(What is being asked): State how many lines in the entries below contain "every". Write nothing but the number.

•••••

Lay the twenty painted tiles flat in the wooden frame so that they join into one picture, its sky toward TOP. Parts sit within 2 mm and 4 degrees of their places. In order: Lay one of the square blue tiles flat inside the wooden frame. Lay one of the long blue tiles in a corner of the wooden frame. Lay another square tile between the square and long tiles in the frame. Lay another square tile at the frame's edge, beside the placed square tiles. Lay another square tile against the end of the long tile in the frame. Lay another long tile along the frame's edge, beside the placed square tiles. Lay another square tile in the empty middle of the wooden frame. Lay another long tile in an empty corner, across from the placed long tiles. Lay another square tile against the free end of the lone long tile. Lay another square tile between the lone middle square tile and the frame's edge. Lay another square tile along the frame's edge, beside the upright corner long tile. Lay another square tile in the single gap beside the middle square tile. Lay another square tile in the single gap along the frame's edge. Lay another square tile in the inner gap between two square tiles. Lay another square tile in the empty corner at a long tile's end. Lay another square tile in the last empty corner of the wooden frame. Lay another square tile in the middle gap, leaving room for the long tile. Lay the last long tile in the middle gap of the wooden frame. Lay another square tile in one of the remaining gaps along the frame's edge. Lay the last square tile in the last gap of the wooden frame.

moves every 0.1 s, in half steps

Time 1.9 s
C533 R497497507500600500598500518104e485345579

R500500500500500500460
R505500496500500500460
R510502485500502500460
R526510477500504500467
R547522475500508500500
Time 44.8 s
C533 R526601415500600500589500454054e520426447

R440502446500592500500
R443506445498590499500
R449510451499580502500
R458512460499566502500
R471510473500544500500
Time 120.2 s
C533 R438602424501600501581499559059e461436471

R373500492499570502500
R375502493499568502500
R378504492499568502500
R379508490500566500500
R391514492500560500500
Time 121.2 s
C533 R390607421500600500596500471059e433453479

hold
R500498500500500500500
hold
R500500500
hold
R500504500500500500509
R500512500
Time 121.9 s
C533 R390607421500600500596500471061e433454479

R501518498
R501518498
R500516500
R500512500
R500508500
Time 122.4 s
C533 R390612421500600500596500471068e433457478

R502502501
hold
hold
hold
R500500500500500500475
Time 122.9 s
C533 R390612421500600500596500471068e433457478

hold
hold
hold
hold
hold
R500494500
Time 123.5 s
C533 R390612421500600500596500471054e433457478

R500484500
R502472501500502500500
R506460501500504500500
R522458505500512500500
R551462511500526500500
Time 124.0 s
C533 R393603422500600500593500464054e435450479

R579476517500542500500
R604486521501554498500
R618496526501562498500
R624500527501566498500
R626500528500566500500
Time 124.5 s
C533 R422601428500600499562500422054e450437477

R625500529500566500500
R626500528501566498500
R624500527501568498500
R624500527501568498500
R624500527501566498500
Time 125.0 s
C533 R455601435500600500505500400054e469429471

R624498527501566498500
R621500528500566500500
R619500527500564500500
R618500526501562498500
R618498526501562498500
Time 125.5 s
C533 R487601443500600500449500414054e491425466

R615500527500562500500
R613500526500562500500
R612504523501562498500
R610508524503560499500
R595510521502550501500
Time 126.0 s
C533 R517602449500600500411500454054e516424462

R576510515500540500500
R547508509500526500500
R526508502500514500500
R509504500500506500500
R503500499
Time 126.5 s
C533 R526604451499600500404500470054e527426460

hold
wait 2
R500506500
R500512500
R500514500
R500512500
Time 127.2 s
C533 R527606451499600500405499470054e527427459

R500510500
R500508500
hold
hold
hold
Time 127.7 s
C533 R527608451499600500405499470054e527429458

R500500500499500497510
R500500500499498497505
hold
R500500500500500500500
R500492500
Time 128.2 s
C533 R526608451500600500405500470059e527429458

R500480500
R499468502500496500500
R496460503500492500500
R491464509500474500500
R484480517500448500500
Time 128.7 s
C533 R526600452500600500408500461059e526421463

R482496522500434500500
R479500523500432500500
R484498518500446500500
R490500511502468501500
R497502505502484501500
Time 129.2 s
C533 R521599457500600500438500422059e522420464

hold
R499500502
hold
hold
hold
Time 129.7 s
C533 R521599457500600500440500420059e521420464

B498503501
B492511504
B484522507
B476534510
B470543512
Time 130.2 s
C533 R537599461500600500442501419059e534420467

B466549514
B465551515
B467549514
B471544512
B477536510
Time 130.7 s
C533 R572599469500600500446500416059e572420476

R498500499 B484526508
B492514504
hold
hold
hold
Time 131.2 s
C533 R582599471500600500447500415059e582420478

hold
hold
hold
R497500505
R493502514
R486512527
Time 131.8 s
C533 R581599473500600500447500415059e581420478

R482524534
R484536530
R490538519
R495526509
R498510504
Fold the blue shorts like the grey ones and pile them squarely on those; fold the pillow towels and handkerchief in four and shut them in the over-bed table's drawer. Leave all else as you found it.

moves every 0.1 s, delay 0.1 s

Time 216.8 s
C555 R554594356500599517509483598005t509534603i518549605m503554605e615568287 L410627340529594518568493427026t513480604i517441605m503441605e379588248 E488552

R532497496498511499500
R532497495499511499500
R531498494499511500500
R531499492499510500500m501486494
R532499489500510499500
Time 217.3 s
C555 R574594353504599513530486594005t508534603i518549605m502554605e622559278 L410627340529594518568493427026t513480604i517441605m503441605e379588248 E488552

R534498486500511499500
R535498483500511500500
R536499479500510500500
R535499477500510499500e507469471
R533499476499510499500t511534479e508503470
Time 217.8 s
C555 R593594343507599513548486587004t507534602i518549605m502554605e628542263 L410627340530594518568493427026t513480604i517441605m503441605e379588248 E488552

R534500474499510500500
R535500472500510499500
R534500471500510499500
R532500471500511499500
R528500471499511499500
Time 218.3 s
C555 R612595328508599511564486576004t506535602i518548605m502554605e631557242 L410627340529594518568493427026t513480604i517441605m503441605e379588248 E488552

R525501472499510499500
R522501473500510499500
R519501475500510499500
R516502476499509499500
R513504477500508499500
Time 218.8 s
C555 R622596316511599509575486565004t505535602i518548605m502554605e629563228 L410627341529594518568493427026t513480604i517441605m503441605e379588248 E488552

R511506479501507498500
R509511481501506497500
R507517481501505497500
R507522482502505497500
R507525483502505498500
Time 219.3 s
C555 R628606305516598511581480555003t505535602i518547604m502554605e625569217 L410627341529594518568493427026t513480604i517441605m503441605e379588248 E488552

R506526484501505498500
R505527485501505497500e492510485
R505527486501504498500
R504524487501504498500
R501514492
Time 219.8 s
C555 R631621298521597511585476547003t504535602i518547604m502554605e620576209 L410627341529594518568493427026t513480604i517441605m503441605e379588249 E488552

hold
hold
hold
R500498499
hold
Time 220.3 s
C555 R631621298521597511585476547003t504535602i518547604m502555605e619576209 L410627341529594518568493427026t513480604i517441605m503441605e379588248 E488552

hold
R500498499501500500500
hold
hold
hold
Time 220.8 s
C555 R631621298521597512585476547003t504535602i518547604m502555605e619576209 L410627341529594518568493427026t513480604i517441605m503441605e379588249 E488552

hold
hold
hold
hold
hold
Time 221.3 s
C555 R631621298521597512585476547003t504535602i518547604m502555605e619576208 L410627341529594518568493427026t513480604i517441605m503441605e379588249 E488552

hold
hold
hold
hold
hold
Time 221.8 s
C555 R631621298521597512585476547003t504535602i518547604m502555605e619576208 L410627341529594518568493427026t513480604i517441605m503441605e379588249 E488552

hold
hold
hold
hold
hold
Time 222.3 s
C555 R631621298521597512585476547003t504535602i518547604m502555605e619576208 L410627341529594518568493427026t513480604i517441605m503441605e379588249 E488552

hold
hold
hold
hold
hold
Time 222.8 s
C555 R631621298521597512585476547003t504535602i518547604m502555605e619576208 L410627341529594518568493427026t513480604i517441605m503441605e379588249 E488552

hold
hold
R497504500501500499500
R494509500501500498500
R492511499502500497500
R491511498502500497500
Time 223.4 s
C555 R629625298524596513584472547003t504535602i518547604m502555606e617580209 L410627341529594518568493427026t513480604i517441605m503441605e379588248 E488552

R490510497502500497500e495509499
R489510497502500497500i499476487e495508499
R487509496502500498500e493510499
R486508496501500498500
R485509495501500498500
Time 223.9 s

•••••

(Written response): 2